The report from the Director of National Intelligencelooked at 144 reports of mysterious flying objects that had accompanying evidence like readings from the plane or other data about the object's movements or presence. There was only one report that the investigators could explain by the end of the study.

"With the exception of the one instance where we determined with high confidence that the reported UAP was airborne clutter, specifically a deflating balloon, we currently lack sufficient information in our dataset to attribute incidents to specific explanations," the report states.

Although the report shines very little light on these mysterious objects in the skies, it marks one of the first times the government has acknowledged pilots and others had reported strange aerial sightings and they were worthy of investigation.

"Our analysis of the data supports the construct that if and when individual UAP incidents are resolved they will fall into one of five potential explanatory categories: airborne clutter, natural atmospheric phenomena, USG or industry developmental programs, foreign adversary systems, and a catchall “other” bin," the report reads.
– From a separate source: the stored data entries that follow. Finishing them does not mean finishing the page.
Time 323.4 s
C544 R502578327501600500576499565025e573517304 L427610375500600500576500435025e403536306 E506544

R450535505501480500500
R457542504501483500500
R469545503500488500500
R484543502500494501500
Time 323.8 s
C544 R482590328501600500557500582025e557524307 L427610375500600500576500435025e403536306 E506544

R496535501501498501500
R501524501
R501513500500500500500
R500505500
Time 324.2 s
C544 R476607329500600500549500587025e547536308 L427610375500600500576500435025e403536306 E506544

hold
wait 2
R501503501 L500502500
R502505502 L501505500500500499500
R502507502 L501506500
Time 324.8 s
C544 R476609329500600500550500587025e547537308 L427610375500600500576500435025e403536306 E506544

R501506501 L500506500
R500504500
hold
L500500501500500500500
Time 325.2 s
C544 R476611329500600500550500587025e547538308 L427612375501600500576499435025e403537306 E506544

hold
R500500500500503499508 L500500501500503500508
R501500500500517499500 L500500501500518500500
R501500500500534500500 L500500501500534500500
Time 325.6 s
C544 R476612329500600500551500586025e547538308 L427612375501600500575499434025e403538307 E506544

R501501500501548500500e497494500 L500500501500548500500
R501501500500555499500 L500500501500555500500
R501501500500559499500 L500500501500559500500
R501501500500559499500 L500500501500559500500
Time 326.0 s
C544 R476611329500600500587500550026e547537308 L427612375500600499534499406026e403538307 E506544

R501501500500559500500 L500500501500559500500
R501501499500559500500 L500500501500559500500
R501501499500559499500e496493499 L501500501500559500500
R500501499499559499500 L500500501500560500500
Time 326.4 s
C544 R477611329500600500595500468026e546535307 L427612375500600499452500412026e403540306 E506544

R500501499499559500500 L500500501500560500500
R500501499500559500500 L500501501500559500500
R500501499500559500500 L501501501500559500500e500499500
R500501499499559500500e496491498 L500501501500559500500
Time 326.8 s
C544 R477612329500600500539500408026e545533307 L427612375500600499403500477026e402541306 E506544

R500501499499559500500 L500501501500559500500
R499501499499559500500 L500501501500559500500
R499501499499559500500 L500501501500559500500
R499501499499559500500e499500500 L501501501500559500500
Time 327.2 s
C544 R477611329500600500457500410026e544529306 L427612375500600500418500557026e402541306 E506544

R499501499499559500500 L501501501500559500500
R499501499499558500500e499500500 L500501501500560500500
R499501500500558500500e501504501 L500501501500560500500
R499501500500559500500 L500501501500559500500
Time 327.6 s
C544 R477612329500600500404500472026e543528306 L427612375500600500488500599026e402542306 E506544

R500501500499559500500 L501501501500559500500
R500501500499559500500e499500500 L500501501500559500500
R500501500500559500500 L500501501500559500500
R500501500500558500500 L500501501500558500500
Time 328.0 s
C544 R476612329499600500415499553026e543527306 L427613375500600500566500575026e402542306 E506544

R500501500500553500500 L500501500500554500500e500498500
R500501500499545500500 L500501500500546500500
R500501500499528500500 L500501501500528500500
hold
The report was released as part of a provision included in the $2.3 billion pandemic relief package signed at the end of December. The Department of Defense and Office of the Director of National Intelligence were given six months to deliver the UAP Task Force's report.

The task force was announced in 2020 and it had a mission “to detect, analyze and catalog UAPs that could potentially pose a threat to U.S. national security.”

The majority of the reports the group investigated came from U.S. Navy pilots, and they are hoping to standardize incident reporting across other government agencies and service branches to collect more information.